My aunt asked for camping suggestions between Los Angeles and San Francisco, preferably along the coast, and, for now, California is under no short supply of beautiful spots to pitch a tent however at least seventy state parks are currently under threat of being shuttered permanently.

Though summer may not feel as fierce and fiery as we’d wish, there’s no time like the present to soak up all the golden state has to offer. Below is a list of the parks that I’ve been hankering to visit or enjoyed the pleasure of their beauty during past jaunts.

Central Coast

Big Basin, Santa Cruz, everyone says this is the place to go, but we’ve yet to visit.

Henry Cowell, Santa Cruz, we stayed here two years ago. Very nice facility with trails right next to the campsites

Half Moon Bay State Beach

Henry Coe State Park– haven’t camped here but have hiked.

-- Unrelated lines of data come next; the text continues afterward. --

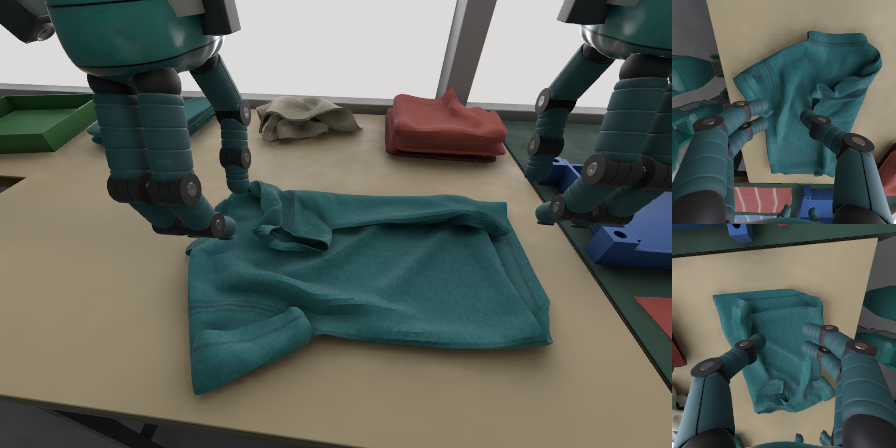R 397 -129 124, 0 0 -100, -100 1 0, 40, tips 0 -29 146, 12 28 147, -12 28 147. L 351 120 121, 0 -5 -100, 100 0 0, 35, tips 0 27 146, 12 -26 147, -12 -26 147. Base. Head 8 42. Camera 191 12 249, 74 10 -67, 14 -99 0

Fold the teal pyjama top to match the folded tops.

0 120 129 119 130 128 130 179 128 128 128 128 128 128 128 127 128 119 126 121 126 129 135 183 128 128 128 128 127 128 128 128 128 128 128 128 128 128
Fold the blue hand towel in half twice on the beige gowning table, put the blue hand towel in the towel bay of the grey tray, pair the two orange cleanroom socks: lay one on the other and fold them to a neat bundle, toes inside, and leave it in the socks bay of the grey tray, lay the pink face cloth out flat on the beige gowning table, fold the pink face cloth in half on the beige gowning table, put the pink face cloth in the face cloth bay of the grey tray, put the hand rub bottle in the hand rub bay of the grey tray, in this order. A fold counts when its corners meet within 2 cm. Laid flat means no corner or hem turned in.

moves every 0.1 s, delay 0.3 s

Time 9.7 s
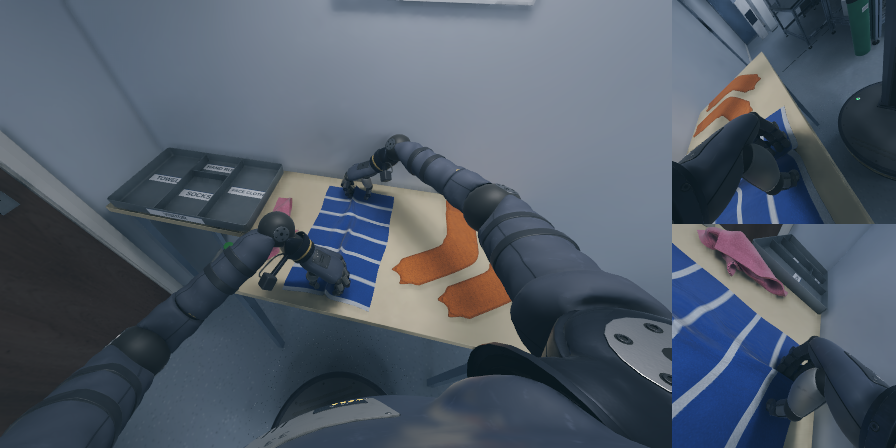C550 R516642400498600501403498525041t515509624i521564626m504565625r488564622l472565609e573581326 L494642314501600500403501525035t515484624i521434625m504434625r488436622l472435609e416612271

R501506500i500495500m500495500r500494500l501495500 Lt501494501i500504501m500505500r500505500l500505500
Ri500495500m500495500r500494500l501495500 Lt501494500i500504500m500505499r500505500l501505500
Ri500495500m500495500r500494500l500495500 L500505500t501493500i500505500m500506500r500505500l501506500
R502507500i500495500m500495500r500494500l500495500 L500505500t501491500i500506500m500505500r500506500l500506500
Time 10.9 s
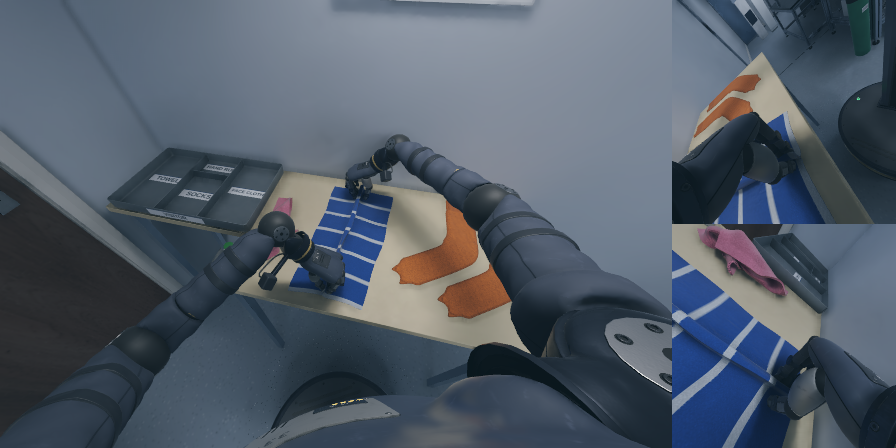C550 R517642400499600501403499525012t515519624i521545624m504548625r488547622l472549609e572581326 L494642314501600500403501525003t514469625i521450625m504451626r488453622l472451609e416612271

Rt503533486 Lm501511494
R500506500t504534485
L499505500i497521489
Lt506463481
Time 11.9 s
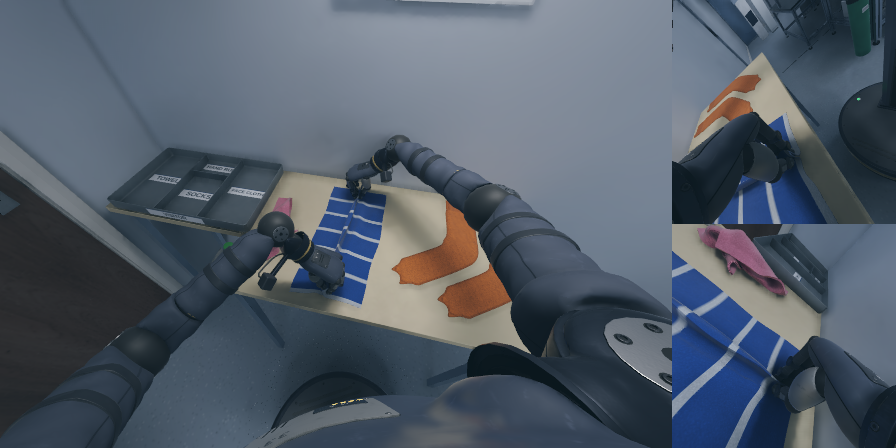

Huge park, great trails, a relative short drive off the 5, near Gilroy. I’d love to go back and trek the wilderness here.

San Simeon State Park

Morro State Park

Morro Strand State Beach– we stayed here ages ago. It’s right on the beach. Beautiful area.

Lake Nacimiento


Big Sur

Pfieffer State Park– on the eastern side of the highway, so all beach access requires a car, huge park that runs alongside a creek. Great facility. We stayed here three years ago and are going back this September.

Riverside Campground- We stayed here last year, park runs along the Big Sur river and they provide tubes if you want to go tubing down the river. No trails from the park, so you have to drive, and the site is right off the highway, so you can hear cars drive by, but the traffic stops by 10pm.

Limekiln and Kirk Creek– right on the headlands next to the Pacific, these sites are at the very southern foot of Big Sur. We went hiking on some of the trails last year, its relatively flat but absolutely gorgeous views of the ocean.

Bay Area

Samuel P. Taylor, Central Marin- inland park in the middle of redwoods with a creek throughout.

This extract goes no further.